In my Angular 7 application, I have a service that is used to track active user tasks. In the service, a timer runs every second to check if any tasks still haven't been completed within 30 seconds. If any tasks are found to have expired, the task is emitted via an event emitter on the service to be handled elsewhere. This all works when the app is running in a browser, but when I try to write a unit test to test the behavior in a fakeAsync environment, tick(X)
does not advance the time (or fakeAsync is not mocking the time for any 'new Date()' created within the service for tick()
to work properly).
As I am new to angular unit testing, I also admit the issue could be how I am setting up the tests (in fact, I suspect this is the issue).

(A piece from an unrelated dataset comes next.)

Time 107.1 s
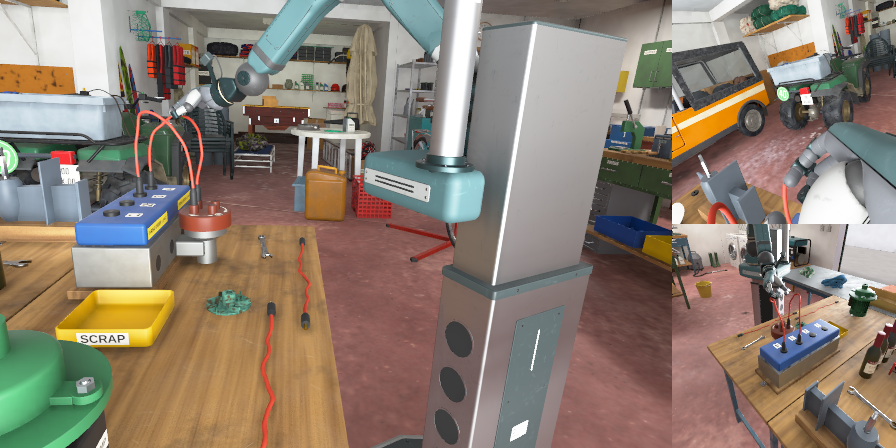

I have found a number of posts regarding older versions of Angular have had issues with Date not being mocked properly so the suggested workarounds were to use asyncScheduler to bypass tick or import other npm packages or, I have even tried other versions of the functions from the zone. I have tried these with no success. I have also tested the fakeAsync()
and tick()
functions from @angular/core/testing
by running the simple test below which passes:
it('should tick', fakeAsync(() => {
const firstDate = new Date();
tick(30000);
const secondDate = new Date();
expect(secondDate.getTime() - firstDate.getTime()).toBe(30000);
}));
Here is a simplified version of the service:
export class UserTaskTrackerService {
TaskExpired = new EventEmitter<UserTask>
private activeUserTasks: UserTask[] = []
private oneSecondTimer;
private timerSubscription$;
constructor() {
this.oneSecondTimer = timer(1000, 1000);
this.timerSubscription$ = this.oneSecondTimer.subscribe(() => {
this.checkForExpiredUserTasks();
});
}
addNewTask(task: UserTask) {
if(this.taskExists(task)) {
this.completeTask(task); // not included in example
}
else {
task.startTime = new Date();
this.activeUserTasks.push(task);
}
}
private checkForExpiredUserTasks() {
const currentTime = new Date();
const expiredTasks: UserTask[] = [];
this.activeUserTasks.forEach(userTask => {
if (this.taskHasExpired(userTask.startTime, currentTime)) {
expiredTasks.push(userTask);
}
});
if (expiredTasks.length > 0) {
this.handleExpiredTasks(expiredTasks);
}
}
private taskHasExpired(taskStartTime: Date, currentTime: Date): boolean {
return (currentTime.getTime() - taskStartTime.getTime()) / 1000 > 30;
}
private handleExpiredTasks(expiredTasks: UserTasks[]) {
// remove task(s) from collection and then emit the task
}
}
Example unit tests. In this example, all testing functions from from @angular/core/testing
describe('User Action Tracking Service', () => {
let service: UserTaskTrackerService;
let testBed: TestBed;
beforeEach(() => {
TestBed.configureTestingModule({
providers: [UserTaskTrackerService]
});
});
beforeEach(() => {
service = TestBed.get(UserTaskTrackerService);
});
it('should tick', fakeAsync(() => {
const firstDate = new Date();
tick(30000);
const secondDate = new Date();
expect(secondDate.getTime() - firstDate.getTime()).toBe(30000);
}));
// Other tests removed for brevity
it(`it should emit a UserTask when one expires`, fakeAsync(() => {
let expiredUserTask: UserTask;
service.TaskExpired.subscribe((userTask: UserTask) => {
expiredUserTask = userTask;
});
service.addNewTask(new UserTask('abc', 'test action - request'));
expect(service.getTaskCount()).toBe(1);
tick(31000);
expect(expiredUserTask).toBeDefined();
expect(expiredUserTask.id).toBe('abc');
}));
});
When the test runs, I get a failed result saying "expected 'undefined' to be 'defined'. "
If I continue to watch the console, ~30 seconds after the testing finished, I see some console.log output which I have in my service code which prints the expired user task when an expired task is found.